Voici le résumé d’une conversation sur le cardinal Newman avant son élévation à la pourpre sacrée:

« Wiseman et Manning seront toujours considérés comme deux hommes d’un immense talent; Newman est un homme de génie. Comme écrivain, vous autres, Anglais, vous pouvez l’apprécier évidemment mieux que nous sous le rapport de son style, que l’on dit merveilleux de pureté, de richesse et de majesté.

« Comme penseur, il exerce en Angleterre et dans le monde, une étonnante influence.

« Gladstone a dit: « La plus grande victoire de l’Eglise de Rome, depuis la Réforme, a été la conversion de Newman. » Et lord Beaconsfield: « Le plus terrible coup que l’Eglise anglicane ait jamais reçu a été la perte du docteur Jean-Henri Newman. »(4)

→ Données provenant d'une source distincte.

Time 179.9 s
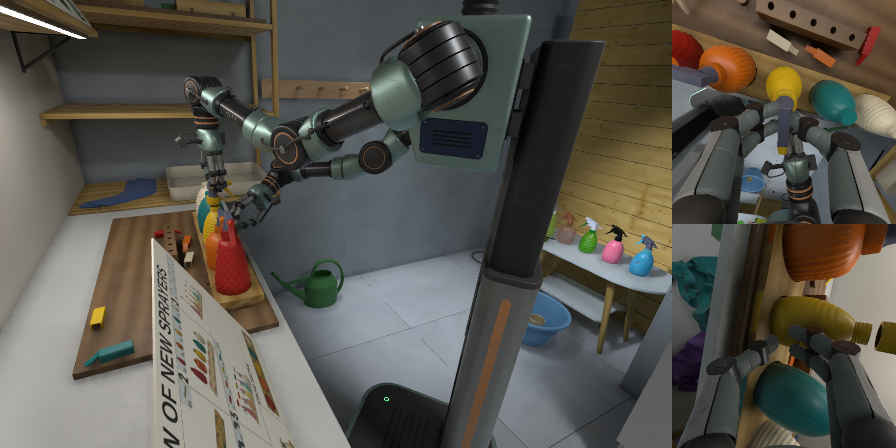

Newman ne ressemble ni au cardinal Wiseman, ni au cardinal Manning. Sa pensée est élevée à des hauteurs sublimes, je dirais presque inaccessibles. Il se sert des sciences comme d’échelons pour monter dans ces régions où son génie est at home, comme disent les Anglais, c’est-à-dire dans son élément. En montant il ouvre devant son regard de vastes horizons, mais il sait aussi descendre, doucement et sans efforts, à l’examen exact des détails. On trouve en lui une richesse et une variété de dons, dont un seul suffirait pour donner la célébrité. On comprend aisément que ce grand docteur exerce autour de lui une vraie puissance magnétique. Il serait déplacé sur un siège épiscopal; l’administration le tuerait, à moins qu’il ne fût évêque in partibus. Manning est fait pour mener les hommes par la force de sa volonté et son incomparable habileté d’administrateur; Newman les éclaire et les ravit par la splendeur de son génie. »

Notes et post-scriptum
1. Nicholas-Patrick Wiseman (1802-1865), archevêque de Westminster et cardinal en 1850, lors du rétablissement de la hiérarchie catholique en Angleterre. - Henry-Edward Manning (1808-1892), successeur de Wiseman comme archevêque de Westminster en 1865. Cardinal en 1876. - John-Henry Newman (1801-1890), cardinal en 1879. - Le P. d'Alzon avait fréquenté, lors de ses études à Rome (1834-1835), le futur cardinal Wiseman, alors recteur du Séminaire anglais - Il avait eu de nombreux contacts avec Mgr Manning, surtout pendant le concile - Enfin, dès son origine, il avait porté un grand intérêt au mouvement d'Oxford, ainsi qu'à son initiateur, J.-H. Newman. - Il écrivit d'ailleurs une série d'articles intitulée *Du mouvement religieux en Angleterre* dans le *Bulletin de l'Association de Saint-François de Sales* en 1866 et 1867 (dans notre fichier informatique: C00095 à C00099). Sur ces articles v. D. OLIVIER, *Le P.d'Alzon et la crise du protestantisme au XIXe siècle*, p.172-175 dans *E. d'Alzon dans la société et l'Eglise du XIXe siècle*, p.165-179.
2. C'est dans la *Revue catholique du Languedoc* (I, mai 1859, p.25-29) que le P. d'Alzon publia *A propos des souvenirs du Cardinal Wiseman sur les derniers Papes* (dans ce fichier informatique: C00092). - Les propos du P. d'Alzon cités ici par Galeran ne proviennent cependant pas de cet article.
3. Henri-Dieudonné Galeran lui-même.
4. Une lettre du Dr J.-W. Allies, du 10 octobre 1845, annonce au P. d'Alzon, avec lequel il s'est lié d'amitié à Paris en juillet précédent, que la veille "M. Newman a été reçu dans la communion de l'Eglise romaine, par le P. Dominique, des Passionnistes. Ainsi, continue M. Alliès, le plus éloquent de nos écrivains, le plus célèbre de nos raisonneurs et le plus profond de nos penseurs s'est soumis à l'autorité du Pape, tout en croyant que l'Eglise anglicane est une Eglise substantiellement, mais que par le fait de sa séparation du Saint-Siège, elle est dans une fausse position. Je puis dire que, depuis notre séparation de près de trois cents ans, aucun fait d'une telle importance ne s'est arrivé chez nous, car M. Newman a excité non seulement la plus grande admiration de son génie par ses écrits, mais aussi un respect presque sans égal par la sainteté de sa vie [...]."(VAILHE, *Lettres*, II, Appendice XXVIII, p.477-478, d'après l'original français).